What this means to you: Nursing home litigation is on the rise, and the evidence reported in this case seems to support the premise that some increase is merited. In light of the evidence, it’s little wonder the defendants were interested in settling their case.
The single most striking aspect of this case was the cover-up, not only at the time of the incident but also before the state’s regulatory agency. It seems that no one on staff actually came out and told the patient’s daughter what actually had occurred.
"The actions taken by the nurses in this instance were in clear violation of the Code of Ethics for Nurses as adopted by the American Nurses Association at its June 2001 meeting," states Cheryl A. Whiteman, RN, MSN, CPHRM, a risk manager for Cigna Healthcare of Florida Inc., whose opinion does not necessarily reflect Cigna’s.
"Clearly, the charge nurse that caused the patient to fall, the nurses that helped clean up’ afterwards, and the supervisory nurse that provided erroneous information to the regulatory agency were not promoting, advocating for or striving to protect the health, safety, and rights of this particular patient. Neither were the nurses preserving integrity and safety, nor were they particularly compassionate or respectful toward the patient. Their actions were quite the opposite," she says.
There is a national shortage of nurses and, rather than hire a perhaps more qualified but albeit temporary and more expensive agency person, staff nurse positions may be filled by nurses that are not as highly skilled or trained as desired. Further, nurses, like other workers, should be allowed to work more than one full-time job.
"However, even in times when it is difficult to fill positions with nurses that are not already overworked, basic qualifications should be covered or at least noted in the employee’s personnel file. While we are not told why the nurse had been suspended, it does seem that the facility did know of at least some of the nurse’s shortcomings," notes Whiteman.
It is almost impossible to believe that a nurse would not be aware of the need for, or at least recognize, a patient care plan, particularly for patients in long-term care facilities.
"Regardless, at a minimum, the caregiver should have access to the patient’s medical history," Whiteman says. "The patient history in this case would have played a pivotal role in addressing the situation. At a minimum, the nurse should have known that the patient was on a blood thinner and known that falls and even bumps suffered by such patients may be more critical.
"The lack of a patient care plan can lead to a lack of coordinated care. When caregivers are not provided with the necessary tools, it makes it difficult to render the care needed. Although, in this case it might not have had any positive effect given the charge nurse’s actions toward the patient," she adds.
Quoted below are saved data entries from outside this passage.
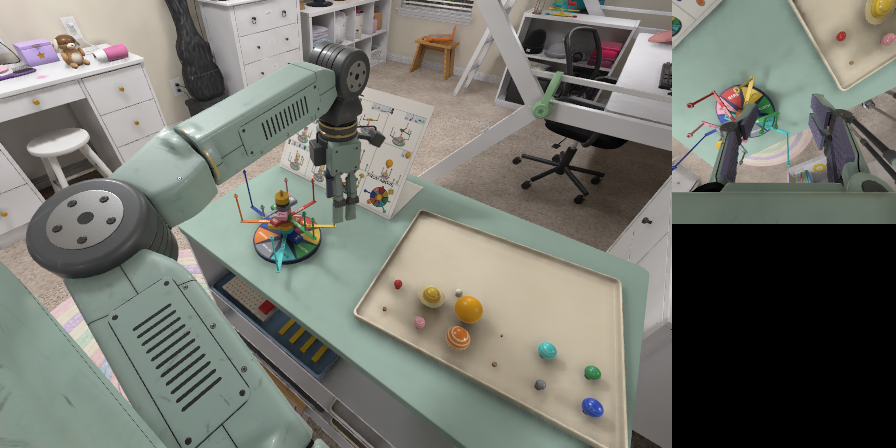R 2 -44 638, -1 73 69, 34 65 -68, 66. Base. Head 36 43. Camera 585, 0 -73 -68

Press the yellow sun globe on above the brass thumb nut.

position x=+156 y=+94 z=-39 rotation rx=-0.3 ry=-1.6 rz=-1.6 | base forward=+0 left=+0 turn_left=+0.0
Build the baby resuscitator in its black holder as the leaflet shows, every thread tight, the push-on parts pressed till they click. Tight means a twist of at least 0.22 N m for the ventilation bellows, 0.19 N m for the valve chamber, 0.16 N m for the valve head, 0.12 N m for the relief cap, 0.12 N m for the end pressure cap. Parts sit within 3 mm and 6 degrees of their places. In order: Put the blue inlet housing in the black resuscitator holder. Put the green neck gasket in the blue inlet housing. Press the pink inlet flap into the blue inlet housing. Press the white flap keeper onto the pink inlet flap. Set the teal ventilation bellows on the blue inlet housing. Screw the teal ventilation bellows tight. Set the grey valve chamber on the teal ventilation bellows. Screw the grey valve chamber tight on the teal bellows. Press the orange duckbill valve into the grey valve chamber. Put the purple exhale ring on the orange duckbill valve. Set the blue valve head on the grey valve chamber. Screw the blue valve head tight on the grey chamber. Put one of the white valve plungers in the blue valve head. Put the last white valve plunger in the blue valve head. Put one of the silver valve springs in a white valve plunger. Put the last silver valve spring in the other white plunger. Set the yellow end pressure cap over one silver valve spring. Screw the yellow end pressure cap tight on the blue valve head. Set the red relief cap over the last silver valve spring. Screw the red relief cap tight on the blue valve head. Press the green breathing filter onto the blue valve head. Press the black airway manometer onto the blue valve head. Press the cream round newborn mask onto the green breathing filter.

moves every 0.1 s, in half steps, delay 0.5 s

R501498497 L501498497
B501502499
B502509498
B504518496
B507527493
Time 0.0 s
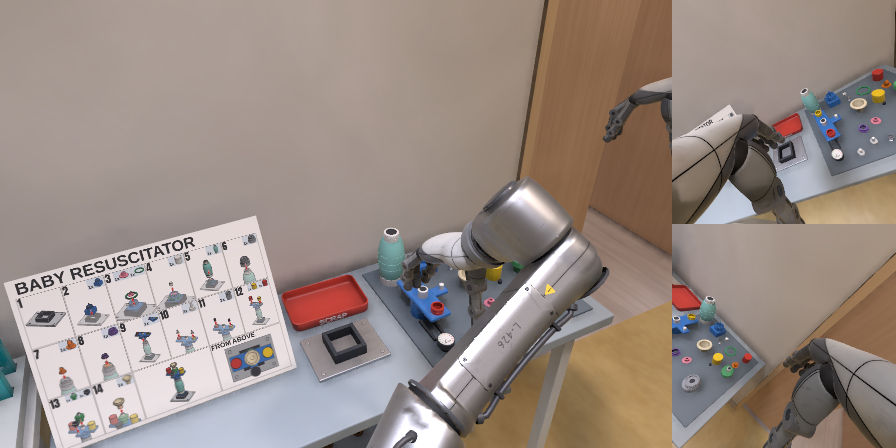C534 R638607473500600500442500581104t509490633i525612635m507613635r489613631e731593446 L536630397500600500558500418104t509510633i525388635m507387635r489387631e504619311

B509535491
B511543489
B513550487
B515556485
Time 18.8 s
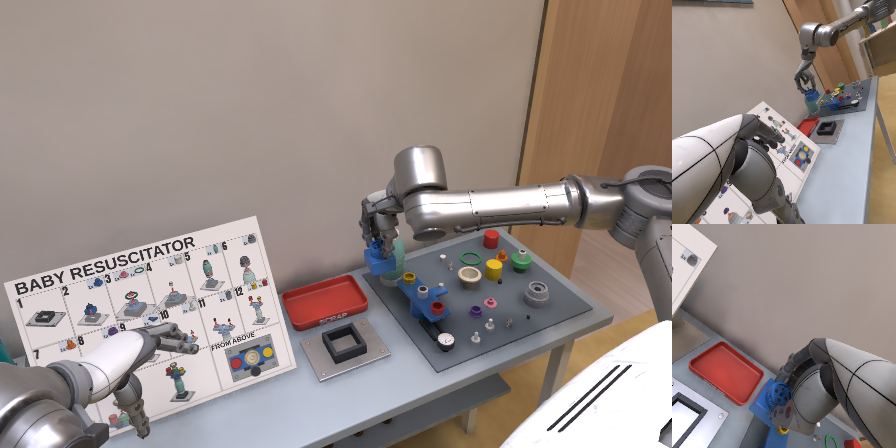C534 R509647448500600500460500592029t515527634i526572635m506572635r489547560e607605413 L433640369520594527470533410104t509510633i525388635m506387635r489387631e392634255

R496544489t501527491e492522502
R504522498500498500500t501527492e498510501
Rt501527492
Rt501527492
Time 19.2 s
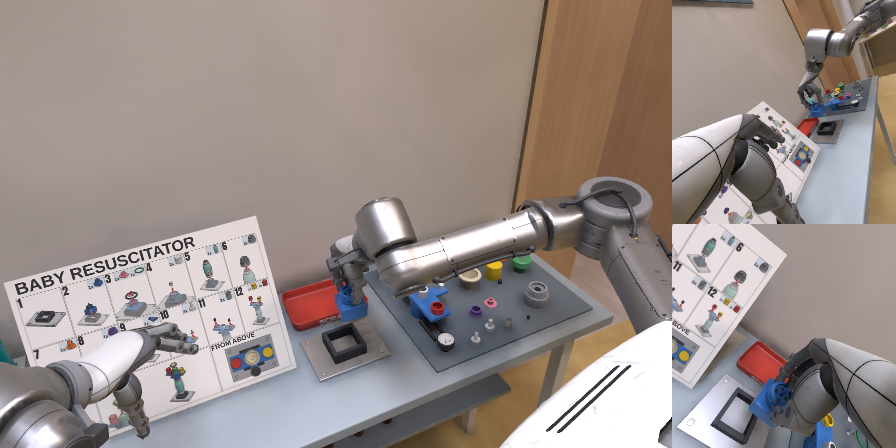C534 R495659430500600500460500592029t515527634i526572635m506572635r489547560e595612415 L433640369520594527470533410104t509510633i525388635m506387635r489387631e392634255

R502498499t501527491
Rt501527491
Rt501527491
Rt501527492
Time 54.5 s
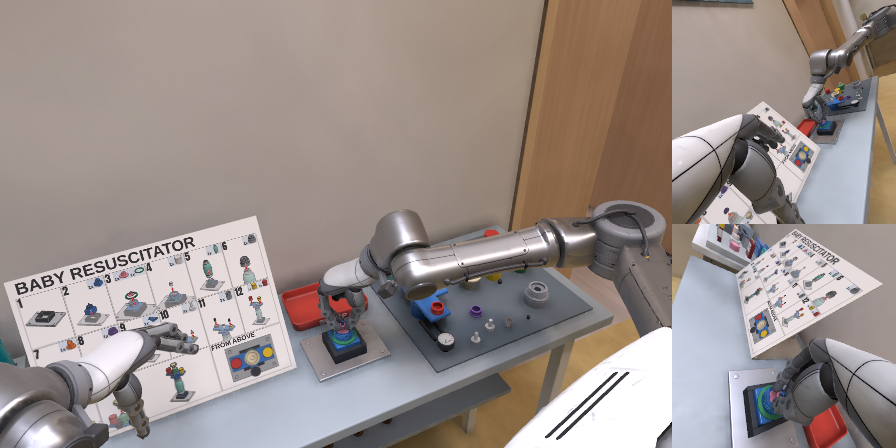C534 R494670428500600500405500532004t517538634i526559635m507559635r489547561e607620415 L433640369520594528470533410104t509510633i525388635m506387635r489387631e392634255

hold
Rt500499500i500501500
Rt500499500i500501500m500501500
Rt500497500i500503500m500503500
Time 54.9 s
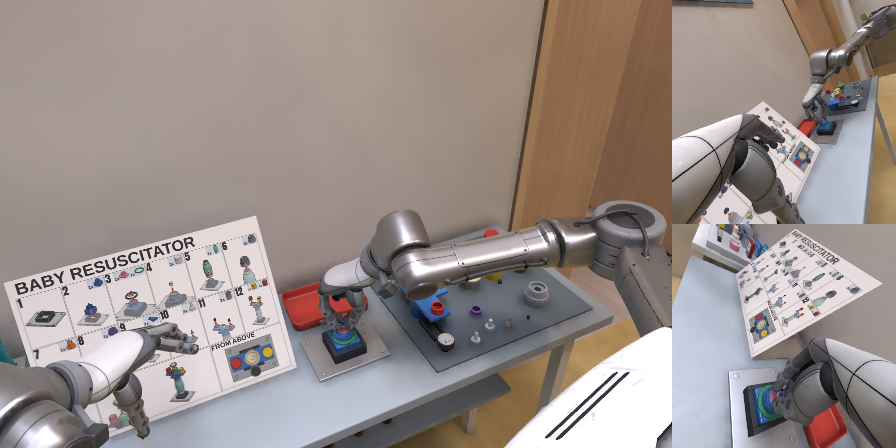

It is not surprising that all of the defendants settled prior to trial. Even the clinical laboratory recognized the prudence in a nominal settlement. Indeed, the decision to settle may have been triggered by the fact that many states have laws penalizing the abuse, neglect, and abandonment of elders and dependent persons.
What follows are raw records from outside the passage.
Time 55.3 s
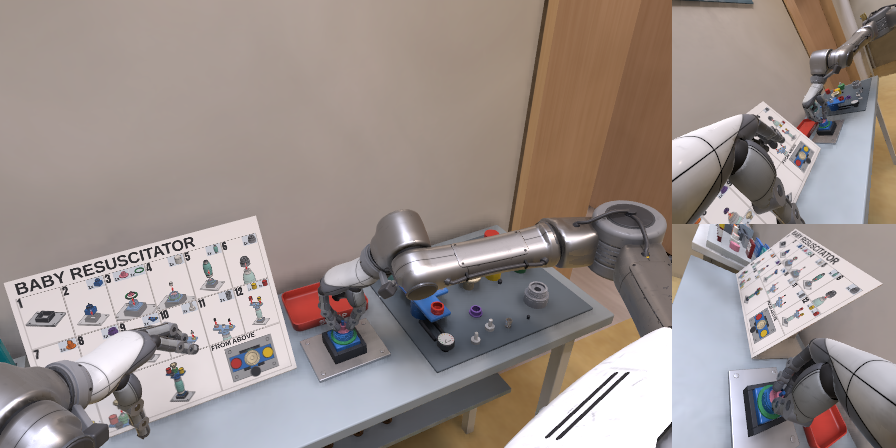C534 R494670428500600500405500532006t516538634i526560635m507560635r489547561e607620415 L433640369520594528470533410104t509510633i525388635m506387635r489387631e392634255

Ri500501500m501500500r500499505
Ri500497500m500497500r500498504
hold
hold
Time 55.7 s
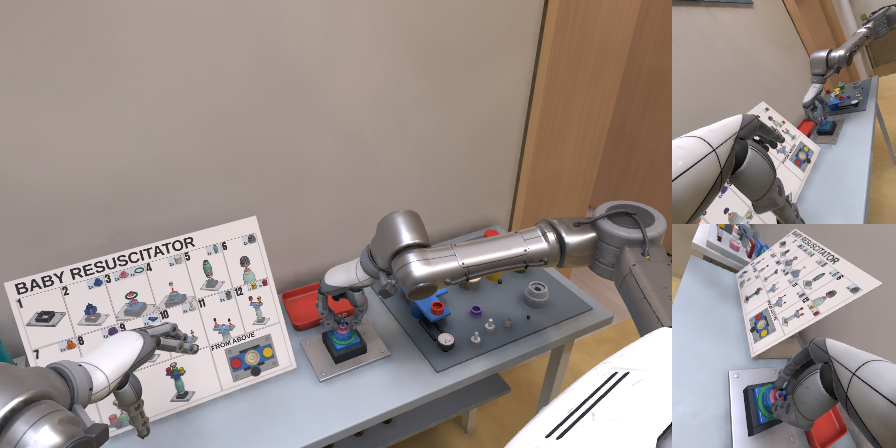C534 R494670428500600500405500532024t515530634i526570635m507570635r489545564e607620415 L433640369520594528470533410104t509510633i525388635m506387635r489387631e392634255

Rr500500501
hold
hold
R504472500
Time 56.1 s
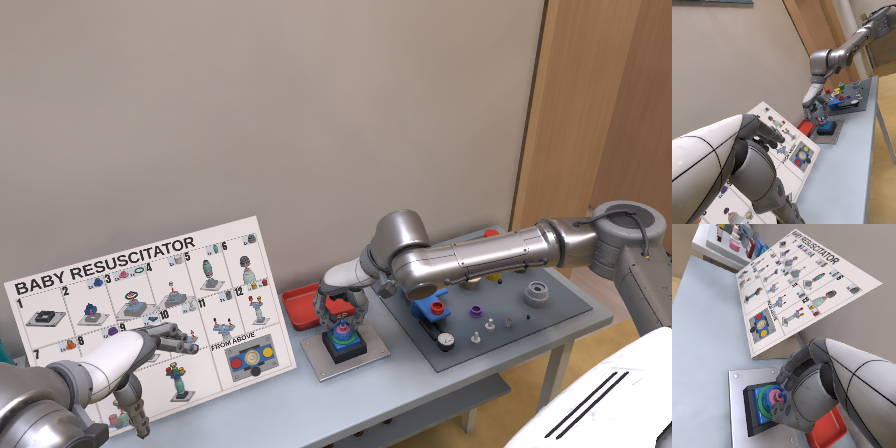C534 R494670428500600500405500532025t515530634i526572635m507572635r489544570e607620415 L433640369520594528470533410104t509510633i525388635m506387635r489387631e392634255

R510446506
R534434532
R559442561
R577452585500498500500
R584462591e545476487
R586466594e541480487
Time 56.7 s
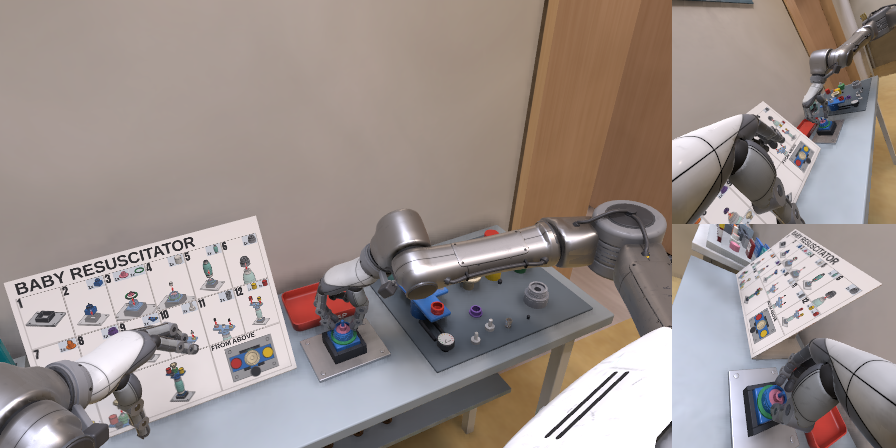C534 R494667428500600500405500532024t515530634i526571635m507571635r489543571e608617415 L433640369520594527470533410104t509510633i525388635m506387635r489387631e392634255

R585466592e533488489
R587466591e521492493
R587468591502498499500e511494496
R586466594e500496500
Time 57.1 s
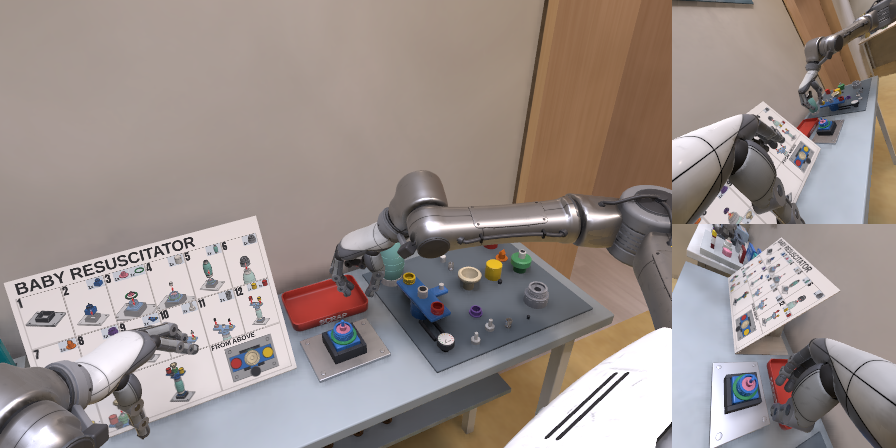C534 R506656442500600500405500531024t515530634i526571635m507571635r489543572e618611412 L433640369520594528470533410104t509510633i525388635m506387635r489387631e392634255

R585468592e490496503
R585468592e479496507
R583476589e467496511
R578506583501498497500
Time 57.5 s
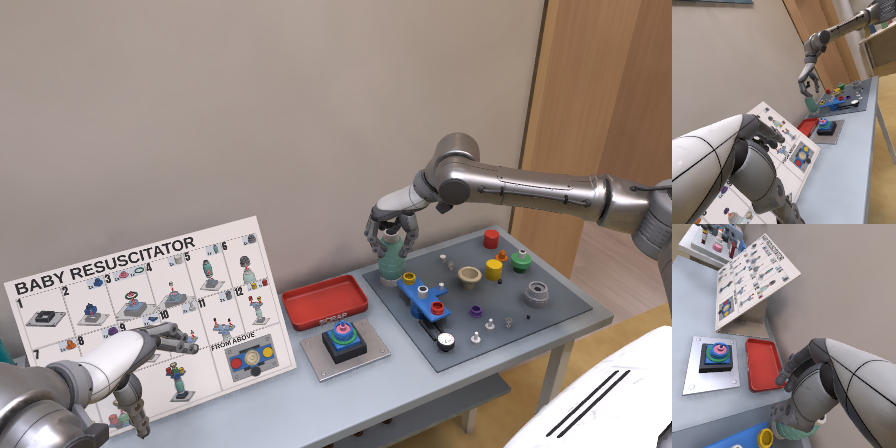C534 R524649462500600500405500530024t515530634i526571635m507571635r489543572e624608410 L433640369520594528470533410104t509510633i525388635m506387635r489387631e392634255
"You never want to settle, even for minimal amounts, unless it is necessary. But the stack was really against the providers in this instance. Any time you have an overtly callous act by a person who is expected and charged with care giving, it is difficult to avoid liability," concludes Whiteman.
Reference
• Estate of Oscar Gonzalez, deceased, O. Lopez de Gonzalez, et al. v. Unidentified Nursing Home, Unidentified Parent Company of Nursing Home, et al., Harris County (TX) Probate Count, Case No. 320195-401.
An elderly nursing home resident with a history of dementia fell and hit his head. Evidence of the incident was concealed by the nursing staff.